Let’s focus on the estimated HTEs for three randomly chosen users:

print("R-learner:  ",HTE_R_learner[np.array([0,1000,5000])])

R-learner:   [0.05127254 0.08881288 0.10304225]

ATE_R_learner = np.sum(HTE_R_learner)/n
print("Choosing Drama instead of Sci-Fi is expected to improve the rating of all users by",round(ATE_R_learner,4), "out of 5 points.")

Choosing Drama instead of Sci-Fi is expected to improve the rating of all users by 0.0755 out of 5 points.

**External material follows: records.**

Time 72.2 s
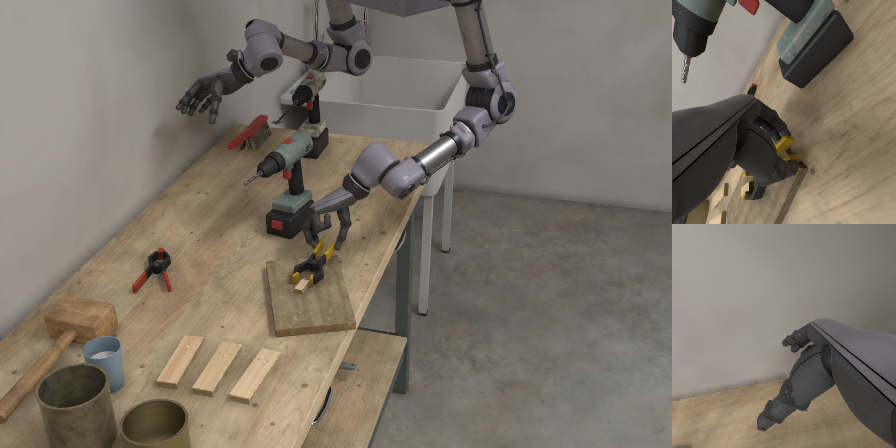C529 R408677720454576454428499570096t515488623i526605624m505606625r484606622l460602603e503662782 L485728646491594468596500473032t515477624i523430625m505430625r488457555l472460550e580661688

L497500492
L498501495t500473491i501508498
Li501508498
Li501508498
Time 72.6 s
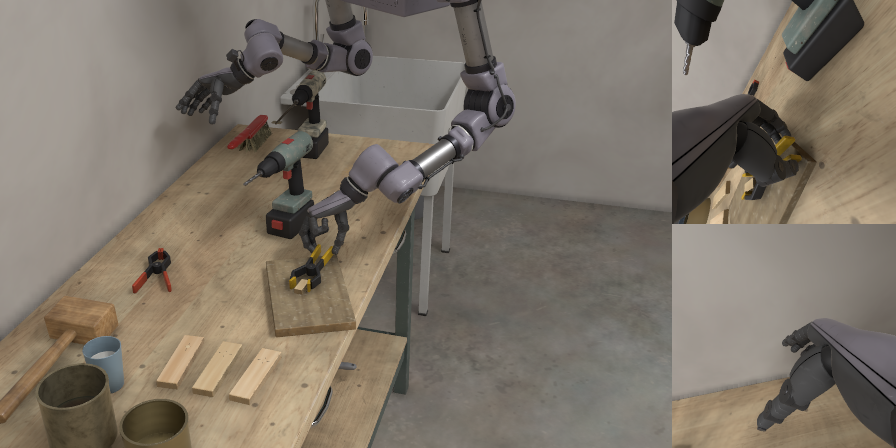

Conclusion: Choosing Drama instead of Sci-Fi is expected to improve the rating of all users by 0.0755 out of 5 points.

References

2. Xinkun Nie and Stefan Wager. Quasi-oracle estimation of heterogeneous treatment effects. Biometrika, 108(2):299–319, 2021.

3. Peter M Robinson. Root-n-consistent semiparametric regression. Econometrica: Journal of the Econometric Society, pages 931–954, 1988.